To give both you and your stakeholders confidence that adequate defences against fraud are in place, controls to prevent criminal attack need to be structured and evidenced. They can be risk-based and proportionate, but if challenged, could you demonstrate that is the case for your business?
Our ‘Six Steps to Safety’ will help you address that question. In a new world order where stakeholders and society demand that businesses operate under ESG rules, tolerance for fraud is low. Reassuringly however, focussed attention can have a real and rapid impact.
• Thorough risk assessment covering all types of crime risk including legal and regulatory obligations. Fraud features here, but it should also address money laundering, bribery and corruption, sanctions, tax evasion, and financial misconduct.
• Assessments are tailored to each individual business, considering customers, sectors, services, operations and financial transactions, ensuring that any outsourced elements are covered.
• Positive messaging, clear communications, and a learning/no-blame culture.
• Written policies with management leads and identified structures for each risk area.
• Speak-up systems with independent contacts and whistleblowing channels.
• Pull and push of management information to maintain oversight and direction of controls, training and assurance.
• Regular review of controls reflecting changing business environment and obligations.
• Independent investigation of failure incidents and robust close-out loops for improvement actions (See UL1)
• Written procedures defining risk controls across the full scope of risk (See UL2)
• Layered controls to ensure no one individual can operate in isolation.

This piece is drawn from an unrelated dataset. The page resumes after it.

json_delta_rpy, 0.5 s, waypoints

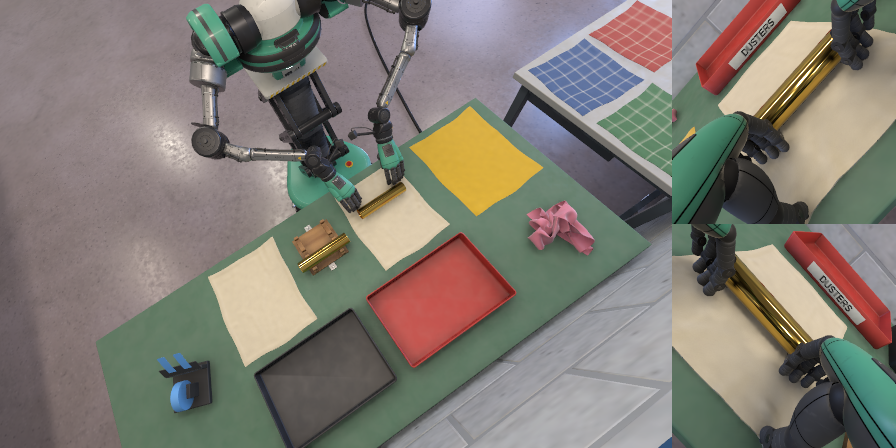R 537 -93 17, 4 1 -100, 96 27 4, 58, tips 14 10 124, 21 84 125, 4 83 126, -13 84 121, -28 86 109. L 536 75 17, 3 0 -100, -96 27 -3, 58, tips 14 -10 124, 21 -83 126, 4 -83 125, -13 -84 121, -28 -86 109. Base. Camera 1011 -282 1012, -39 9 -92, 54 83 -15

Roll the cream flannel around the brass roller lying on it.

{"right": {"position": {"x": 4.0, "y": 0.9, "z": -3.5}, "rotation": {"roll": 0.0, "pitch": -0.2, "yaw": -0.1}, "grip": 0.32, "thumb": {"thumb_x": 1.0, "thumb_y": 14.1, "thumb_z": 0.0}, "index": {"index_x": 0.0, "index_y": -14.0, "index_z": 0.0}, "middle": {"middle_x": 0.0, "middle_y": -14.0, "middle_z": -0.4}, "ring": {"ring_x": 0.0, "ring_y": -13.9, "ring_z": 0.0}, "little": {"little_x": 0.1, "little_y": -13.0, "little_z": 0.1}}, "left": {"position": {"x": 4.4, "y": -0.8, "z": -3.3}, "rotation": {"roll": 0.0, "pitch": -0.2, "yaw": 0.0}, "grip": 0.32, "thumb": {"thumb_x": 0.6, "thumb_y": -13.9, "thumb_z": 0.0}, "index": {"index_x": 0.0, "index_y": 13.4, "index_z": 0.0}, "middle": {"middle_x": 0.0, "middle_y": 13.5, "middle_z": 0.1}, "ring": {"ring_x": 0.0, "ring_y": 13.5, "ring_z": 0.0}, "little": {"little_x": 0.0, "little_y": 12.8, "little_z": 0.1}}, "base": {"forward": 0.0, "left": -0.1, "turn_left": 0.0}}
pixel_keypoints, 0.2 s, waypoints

• Proportionality is key; controls for a £50k or £500k payment are different to one for £5k.
• Training on PFC for new joiners and returners; regular refresher training; and ad hoc sessions when an incident or something topical arises (using media channels to highlight risks)

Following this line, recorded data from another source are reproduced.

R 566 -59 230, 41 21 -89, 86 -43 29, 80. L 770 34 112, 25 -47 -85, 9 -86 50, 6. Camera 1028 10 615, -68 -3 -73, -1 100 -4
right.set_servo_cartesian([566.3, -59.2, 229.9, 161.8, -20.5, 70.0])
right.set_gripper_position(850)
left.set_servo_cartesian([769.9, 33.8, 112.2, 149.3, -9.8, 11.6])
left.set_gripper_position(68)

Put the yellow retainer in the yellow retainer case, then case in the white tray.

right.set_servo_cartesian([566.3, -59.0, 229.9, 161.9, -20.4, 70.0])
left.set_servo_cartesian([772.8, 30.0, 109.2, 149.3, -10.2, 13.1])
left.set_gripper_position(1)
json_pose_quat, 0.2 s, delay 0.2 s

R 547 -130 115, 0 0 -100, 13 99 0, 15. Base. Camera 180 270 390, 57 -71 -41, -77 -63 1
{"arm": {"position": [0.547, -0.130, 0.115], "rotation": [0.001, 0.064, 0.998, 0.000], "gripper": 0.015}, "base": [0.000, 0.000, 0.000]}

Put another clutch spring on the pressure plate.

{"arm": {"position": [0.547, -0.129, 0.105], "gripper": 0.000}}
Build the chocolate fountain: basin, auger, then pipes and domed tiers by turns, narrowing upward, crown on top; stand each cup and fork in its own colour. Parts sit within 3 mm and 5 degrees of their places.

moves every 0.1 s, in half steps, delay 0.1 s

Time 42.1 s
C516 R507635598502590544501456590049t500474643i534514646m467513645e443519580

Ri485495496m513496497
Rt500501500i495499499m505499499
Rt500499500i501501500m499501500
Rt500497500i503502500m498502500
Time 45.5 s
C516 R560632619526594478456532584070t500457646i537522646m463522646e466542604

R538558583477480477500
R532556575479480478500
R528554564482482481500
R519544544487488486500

• Use eLearning sparingly – our claims experience shows that it does register as effectively as group discussion.
• Educate your customers as they can be the weakest link in the payment chain. Consumers are more likely to use web-based email Apps without MFA, unsecure Wi-Fi, and poor cyber protection opening you up to unprotected email communications. Where transactions are higher risk, advise them what they can expect from you, and which security measures they should have in place (See UL3)
• Inline operational monitoring systems include appropriate fraud/crime prevention checks.
• Regular and risk-based in-house audits covering all crime prevention policies and processes.
• Independent audit or review to assess systems against best practice.